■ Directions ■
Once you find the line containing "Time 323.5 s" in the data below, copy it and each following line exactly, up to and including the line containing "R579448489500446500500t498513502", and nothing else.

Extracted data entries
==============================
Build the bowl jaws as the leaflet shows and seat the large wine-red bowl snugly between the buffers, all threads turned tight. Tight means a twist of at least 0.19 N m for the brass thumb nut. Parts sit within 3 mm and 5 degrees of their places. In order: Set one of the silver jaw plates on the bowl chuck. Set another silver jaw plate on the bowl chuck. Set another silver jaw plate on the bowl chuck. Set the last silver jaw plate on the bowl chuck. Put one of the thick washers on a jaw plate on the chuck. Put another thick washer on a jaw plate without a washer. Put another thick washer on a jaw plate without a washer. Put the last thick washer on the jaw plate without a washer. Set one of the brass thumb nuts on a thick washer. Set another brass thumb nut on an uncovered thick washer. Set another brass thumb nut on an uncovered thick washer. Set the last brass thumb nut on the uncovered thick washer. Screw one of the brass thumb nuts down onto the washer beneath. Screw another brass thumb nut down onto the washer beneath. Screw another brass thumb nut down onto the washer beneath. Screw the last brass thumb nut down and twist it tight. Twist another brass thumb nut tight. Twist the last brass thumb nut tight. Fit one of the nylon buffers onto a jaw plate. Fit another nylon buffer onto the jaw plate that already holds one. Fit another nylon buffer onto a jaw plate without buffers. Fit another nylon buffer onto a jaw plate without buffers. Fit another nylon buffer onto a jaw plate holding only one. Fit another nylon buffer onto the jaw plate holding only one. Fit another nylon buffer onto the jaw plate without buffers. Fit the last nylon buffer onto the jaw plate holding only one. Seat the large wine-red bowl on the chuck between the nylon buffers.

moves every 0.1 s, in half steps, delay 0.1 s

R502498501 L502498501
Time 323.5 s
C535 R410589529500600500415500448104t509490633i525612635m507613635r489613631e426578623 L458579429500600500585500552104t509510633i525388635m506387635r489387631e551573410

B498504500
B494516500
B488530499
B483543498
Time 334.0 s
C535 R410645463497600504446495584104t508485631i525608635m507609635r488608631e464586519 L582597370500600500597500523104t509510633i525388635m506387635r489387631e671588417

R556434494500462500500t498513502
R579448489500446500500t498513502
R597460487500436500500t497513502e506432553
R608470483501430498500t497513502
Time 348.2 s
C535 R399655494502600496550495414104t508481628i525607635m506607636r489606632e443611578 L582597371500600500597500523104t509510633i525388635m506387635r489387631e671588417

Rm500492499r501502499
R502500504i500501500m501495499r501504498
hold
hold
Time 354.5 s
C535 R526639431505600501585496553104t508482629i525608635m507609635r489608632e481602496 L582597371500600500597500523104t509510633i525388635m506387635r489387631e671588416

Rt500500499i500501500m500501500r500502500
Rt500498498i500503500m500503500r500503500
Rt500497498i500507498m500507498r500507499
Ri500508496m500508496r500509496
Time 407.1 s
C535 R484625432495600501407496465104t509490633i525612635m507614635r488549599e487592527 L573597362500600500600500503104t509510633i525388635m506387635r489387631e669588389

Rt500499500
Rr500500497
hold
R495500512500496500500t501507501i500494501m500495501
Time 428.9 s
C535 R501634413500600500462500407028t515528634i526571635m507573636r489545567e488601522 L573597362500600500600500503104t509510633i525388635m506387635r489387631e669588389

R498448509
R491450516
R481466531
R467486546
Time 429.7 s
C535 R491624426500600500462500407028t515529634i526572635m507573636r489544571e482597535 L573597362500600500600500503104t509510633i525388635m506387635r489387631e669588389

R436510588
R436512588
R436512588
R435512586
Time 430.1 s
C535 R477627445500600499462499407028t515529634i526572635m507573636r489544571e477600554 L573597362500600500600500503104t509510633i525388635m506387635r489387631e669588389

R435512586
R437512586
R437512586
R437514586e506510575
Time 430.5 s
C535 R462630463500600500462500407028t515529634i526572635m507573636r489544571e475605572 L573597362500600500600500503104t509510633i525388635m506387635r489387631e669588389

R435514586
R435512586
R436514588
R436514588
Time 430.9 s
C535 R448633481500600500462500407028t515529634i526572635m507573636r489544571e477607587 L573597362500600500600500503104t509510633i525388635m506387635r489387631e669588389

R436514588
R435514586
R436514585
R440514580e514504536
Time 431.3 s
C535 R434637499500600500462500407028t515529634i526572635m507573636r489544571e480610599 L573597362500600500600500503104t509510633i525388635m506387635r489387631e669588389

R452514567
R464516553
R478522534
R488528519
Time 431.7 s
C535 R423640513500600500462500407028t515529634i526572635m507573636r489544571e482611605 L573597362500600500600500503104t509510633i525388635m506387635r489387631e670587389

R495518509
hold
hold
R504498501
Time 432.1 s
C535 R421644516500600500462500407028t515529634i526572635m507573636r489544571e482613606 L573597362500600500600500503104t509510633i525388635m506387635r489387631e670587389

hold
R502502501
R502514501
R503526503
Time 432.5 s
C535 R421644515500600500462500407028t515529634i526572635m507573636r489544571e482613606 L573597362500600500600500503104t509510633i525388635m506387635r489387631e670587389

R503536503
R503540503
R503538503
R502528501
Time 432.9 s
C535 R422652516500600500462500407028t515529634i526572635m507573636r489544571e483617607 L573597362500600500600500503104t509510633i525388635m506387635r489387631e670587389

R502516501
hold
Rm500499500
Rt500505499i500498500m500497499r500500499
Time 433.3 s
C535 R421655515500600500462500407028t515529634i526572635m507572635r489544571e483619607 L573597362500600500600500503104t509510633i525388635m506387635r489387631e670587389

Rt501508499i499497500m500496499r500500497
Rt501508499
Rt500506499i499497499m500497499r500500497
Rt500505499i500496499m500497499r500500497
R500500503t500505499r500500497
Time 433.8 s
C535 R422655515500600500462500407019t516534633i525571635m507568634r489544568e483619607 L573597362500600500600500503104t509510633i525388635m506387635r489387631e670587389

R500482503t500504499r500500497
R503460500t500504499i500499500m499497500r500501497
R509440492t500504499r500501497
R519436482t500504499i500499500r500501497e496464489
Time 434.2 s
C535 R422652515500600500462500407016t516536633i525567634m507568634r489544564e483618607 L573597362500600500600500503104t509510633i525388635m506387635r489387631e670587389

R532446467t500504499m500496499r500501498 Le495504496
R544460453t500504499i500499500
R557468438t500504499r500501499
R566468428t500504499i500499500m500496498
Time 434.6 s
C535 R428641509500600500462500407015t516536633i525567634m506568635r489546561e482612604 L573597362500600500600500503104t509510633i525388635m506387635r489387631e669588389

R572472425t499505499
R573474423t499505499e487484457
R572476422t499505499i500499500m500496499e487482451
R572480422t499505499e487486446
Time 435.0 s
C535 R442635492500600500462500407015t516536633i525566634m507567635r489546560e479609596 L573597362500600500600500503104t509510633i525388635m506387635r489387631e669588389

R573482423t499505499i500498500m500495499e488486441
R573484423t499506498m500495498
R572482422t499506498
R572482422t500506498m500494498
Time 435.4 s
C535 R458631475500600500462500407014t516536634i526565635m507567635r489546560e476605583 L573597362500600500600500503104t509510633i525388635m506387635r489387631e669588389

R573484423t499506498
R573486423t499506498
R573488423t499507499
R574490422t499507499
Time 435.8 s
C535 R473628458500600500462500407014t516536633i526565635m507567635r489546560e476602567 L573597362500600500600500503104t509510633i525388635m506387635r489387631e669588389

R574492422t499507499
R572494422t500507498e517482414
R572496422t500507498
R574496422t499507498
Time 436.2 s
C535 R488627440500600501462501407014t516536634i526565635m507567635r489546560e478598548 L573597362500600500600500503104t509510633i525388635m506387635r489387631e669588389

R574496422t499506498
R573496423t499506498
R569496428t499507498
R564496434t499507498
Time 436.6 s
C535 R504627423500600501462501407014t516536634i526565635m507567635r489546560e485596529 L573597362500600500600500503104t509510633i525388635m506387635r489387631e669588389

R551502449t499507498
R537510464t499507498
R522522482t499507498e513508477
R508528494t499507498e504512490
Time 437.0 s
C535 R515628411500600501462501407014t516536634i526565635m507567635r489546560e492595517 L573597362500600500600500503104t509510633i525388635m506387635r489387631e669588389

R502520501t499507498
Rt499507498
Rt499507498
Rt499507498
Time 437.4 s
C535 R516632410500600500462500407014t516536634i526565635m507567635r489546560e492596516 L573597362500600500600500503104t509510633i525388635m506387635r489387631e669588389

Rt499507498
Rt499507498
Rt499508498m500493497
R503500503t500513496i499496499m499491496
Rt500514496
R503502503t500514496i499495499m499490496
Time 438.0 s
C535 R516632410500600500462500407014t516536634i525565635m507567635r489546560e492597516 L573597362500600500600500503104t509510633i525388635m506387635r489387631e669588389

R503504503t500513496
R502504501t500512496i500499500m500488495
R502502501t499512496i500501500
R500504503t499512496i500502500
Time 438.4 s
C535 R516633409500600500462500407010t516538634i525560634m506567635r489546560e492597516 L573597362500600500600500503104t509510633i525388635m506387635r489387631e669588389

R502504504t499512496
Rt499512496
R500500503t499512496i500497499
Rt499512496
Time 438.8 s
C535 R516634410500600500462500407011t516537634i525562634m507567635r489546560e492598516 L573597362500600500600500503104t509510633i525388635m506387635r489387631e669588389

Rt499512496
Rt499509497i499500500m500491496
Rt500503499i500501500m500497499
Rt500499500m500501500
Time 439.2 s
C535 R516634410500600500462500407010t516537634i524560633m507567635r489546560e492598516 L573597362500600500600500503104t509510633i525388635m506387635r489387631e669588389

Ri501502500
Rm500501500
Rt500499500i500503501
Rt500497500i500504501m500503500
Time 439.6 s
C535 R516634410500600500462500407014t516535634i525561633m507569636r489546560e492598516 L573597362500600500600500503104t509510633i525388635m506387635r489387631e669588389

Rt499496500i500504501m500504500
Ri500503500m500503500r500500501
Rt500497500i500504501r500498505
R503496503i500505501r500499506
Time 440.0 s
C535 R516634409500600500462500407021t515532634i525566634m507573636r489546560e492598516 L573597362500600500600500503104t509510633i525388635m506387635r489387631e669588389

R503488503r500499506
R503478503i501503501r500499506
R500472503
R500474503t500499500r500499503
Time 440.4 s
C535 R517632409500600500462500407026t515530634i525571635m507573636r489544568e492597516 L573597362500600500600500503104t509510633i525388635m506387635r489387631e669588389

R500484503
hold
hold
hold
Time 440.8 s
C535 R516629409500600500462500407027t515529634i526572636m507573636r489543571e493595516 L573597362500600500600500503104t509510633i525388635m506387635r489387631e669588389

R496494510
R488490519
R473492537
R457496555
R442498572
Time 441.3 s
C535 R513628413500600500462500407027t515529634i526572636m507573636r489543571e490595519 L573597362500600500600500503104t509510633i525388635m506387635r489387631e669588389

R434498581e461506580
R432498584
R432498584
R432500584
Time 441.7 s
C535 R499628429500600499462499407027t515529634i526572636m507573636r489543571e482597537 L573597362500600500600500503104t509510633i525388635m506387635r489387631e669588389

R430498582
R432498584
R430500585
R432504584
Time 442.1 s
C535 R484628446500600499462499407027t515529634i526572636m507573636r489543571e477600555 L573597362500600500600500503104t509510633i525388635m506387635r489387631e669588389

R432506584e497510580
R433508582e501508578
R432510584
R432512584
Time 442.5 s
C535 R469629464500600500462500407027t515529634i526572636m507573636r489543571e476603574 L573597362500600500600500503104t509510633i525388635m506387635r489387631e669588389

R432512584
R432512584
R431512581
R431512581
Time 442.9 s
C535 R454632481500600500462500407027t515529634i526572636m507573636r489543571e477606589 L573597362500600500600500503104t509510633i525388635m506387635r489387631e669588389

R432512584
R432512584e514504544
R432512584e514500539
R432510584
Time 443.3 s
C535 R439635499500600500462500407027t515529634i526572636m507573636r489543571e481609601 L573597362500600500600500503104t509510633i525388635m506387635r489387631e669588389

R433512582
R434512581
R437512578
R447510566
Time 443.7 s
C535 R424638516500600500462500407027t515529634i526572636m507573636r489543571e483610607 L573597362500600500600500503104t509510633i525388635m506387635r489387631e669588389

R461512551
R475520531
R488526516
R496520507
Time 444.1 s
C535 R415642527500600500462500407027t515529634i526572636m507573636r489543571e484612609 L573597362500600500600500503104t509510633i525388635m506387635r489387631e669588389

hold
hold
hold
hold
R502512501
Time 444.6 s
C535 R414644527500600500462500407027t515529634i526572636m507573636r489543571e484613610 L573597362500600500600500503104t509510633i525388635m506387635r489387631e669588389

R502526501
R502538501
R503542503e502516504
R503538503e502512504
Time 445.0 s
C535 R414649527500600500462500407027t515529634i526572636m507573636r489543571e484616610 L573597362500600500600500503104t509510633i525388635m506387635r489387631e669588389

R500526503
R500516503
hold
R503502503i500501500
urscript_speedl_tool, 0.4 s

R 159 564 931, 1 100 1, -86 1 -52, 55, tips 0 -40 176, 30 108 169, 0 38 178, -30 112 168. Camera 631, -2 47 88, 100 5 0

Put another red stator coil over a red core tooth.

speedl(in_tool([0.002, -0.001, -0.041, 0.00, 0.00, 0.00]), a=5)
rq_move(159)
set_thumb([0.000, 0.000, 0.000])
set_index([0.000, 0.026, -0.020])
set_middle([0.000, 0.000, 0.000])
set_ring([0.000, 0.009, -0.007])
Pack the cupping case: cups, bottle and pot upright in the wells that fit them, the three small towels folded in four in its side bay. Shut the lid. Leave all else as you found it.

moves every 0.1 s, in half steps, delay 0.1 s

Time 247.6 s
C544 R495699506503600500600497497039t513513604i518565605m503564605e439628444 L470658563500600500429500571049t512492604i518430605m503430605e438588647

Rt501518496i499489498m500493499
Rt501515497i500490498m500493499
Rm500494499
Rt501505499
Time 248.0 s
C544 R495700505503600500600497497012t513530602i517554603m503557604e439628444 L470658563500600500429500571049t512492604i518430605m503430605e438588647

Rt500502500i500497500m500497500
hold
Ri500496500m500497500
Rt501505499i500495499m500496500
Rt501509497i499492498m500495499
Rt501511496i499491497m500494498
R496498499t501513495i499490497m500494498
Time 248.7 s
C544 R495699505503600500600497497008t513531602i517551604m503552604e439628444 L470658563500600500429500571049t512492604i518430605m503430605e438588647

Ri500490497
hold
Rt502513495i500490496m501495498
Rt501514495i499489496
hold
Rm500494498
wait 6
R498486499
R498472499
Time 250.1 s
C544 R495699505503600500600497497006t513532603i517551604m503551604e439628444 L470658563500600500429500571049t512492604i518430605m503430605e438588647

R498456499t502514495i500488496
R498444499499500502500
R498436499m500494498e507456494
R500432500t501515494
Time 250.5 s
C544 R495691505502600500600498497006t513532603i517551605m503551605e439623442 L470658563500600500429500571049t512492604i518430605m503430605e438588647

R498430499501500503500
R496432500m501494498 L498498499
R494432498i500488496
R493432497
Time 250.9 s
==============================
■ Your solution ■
Time 323.5 s
C535 R410589529500600500415500448104t509490633i525612635m507613635r489613631e426578623 L458579429500600500585500552104t509510633i525388635m506387635r489387631e551573410

B498504500
B494516500
B488530499
B483543498
Time 334.0 s
C535 R410645463497600504446495584104t508485631i525608635m507609635r488608631e464586519 L582597370500600500597500523104t509510633i525388635m506387635r489387631e671588417

R556434494500462500500t498513502
R579448489500446500500t498513502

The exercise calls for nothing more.